Figure 1: Functional Flexibility: Nakagin Tower’s capsule system | Source: Author

The Nagakin Capsule Tower, by Kisho Kurokawa, best exemplifies the application of such a scheme. Built in 1972, the “Capsule Hotel” was an attempt by Kurokawa to align the Metabolist vision with the reality of construction. Using prefabricated units that would fit on transportation trucks, Kurokawa erected in 30 days a residential tower in the middle of the Shimbashi neighbor­hood in Tokyo. The square concrete core was designed to host an elevator and a staircase, giving access to each capsule. Each capsule was self-contained and entirely prefabricated before being brought on-site.

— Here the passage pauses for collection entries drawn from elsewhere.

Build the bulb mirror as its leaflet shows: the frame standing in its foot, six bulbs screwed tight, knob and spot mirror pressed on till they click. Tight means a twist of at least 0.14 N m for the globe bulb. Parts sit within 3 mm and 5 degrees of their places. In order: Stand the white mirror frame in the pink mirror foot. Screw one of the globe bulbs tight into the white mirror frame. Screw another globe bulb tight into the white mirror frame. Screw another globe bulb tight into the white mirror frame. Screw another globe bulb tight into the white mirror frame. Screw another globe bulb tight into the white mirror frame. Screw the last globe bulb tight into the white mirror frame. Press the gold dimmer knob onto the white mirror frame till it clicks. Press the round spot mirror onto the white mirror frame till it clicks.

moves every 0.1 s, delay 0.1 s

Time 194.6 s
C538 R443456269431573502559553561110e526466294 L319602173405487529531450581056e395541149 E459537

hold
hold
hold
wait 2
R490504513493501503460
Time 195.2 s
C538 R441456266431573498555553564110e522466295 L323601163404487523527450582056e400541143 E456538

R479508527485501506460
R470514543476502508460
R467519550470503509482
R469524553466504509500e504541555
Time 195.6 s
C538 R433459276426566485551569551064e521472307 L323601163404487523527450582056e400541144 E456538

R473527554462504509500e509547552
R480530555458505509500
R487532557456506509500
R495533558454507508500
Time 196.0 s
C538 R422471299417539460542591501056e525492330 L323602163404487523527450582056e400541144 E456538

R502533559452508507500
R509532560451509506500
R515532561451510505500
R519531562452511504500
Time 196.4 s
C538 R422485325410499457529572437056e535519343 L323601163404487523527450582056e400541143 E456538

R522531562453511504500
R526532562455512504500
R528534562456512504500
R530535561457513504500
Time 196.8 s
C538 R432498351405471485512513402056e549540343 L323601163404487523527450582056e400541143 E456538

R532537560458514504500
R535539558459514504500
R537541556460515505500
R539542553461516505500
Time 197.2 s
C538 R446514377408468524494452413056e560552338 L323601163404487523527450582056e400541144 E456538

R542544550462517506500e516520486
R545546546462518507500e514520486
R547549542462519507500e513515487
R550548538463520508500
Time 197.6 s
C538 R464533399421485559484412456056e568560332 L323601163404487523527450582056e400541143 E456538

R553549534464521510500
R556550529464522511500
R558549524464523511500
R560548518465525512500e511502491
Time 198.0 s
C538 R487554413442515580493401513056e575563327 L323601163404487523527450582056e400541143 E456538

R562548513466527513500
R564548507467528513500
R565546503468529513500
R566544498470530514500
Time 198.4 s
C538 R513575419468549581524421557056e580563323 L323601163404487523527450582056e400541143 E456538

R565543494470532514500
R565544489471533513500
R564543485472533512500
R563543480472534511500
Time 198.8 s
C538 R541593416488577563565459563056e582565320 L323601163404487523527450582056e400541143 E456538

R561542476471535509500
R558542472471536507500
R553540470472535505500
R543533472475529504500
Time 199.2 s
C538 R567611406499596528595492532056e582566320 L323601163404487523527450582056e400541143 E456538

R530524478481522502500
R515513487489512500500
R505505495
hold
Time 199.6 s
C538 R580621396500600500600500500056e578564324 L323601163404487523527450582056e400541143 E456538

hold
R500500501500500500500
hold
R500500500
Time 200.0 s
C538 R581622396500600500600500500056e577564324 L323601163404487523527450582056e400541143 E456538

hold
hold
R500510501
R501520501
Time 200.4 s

Their simple industrial design aimed at facilitating eventual mass-production. Structurally, every unit was individually attached as a cantilever to the core, so that it could be easily removed or replaced in the future. Kurokawa’s hope was that the tower’s use would change over time and that the units would be re­newed and replaced to adapt to this evolution.

The Japanese economic downturn of the early 1990s, along with a lack of proper technical conception, prevented the Metabolists’ iconic landmarks from performing their intended objectives. No capsule was ever added to the Nagakin Tower or to the Shizuoka Broadcasting Tower. Kurokawa’s design, especially its structure, turned out to pre­vent individual capsule replacement.² Overall, if the Metabolist aimed at space flexibility, the lack of technical conception, along with a broader economic down­turn, undermined their projects’ viability and sustainability. Yet the echo of their radical ideal still resonates in contemporary architecture.

SANAA and the Aesthetic of Flexibility

In 1995, two Tokyo-based architects, Kazuyo Sejima and Ryue Nishizawa, founded SANAA (Sejima and Nishizawa and Associates), and since then the firm has exemplified innovative contemporary Japanese architecture and in 2010 was awarded the Pritzker Architecture Prize. Far from the verticality of the Nagakin Tower, the horizontality of SANAA’s projects seem at first to offer an entirely new perspective on architecture. However, a closer look at the plans of SANAA’s buildings reveals a parallel with the Metabolist mani­festo: a revival of the unit as a free element in space. The ma­trix has vanished, leaving room for a continuous space into which the units are laid out. The focus is now on the “in-be­tween” conditions that the neighboring of units creates. The system does not envision growth or reconfigura­tion, but the serendipity of the plan suggests a very or­ganic organization of spaces.

Figure 2: Flexibility as Aesthetics: “Organs” vs Structure at the Rolex Learning Center | Source: Author

The flexibility that SANAA offers at the Rolex Learning Cen­ter borrows significantly from Metabolist principles. The library, information desk, shops, and working “bubbles” are purposely mis­aligned with the column grid, to suggest the organic quality of the scheme. The units’ geometry is also distinct. The space left for “in-between” conditions is vast, and leaves room for its ap­propriation by the users (the couch area, the café, etc.). As Eve Blau explained in her speech during the 2010 Pritzker award ceremony for SANAA, the firm’s designs “result [in] typo­logical indeterminacy of the spaces that allows for enormous flexibility of use.”³ But at the same time, the system is bounded, and not meant to grow. The Rolex Learning Center is closed by a permanent glass facade, while the units are fixed to the ground. The organic idea is expressed in the style of the building, but not in its functionality.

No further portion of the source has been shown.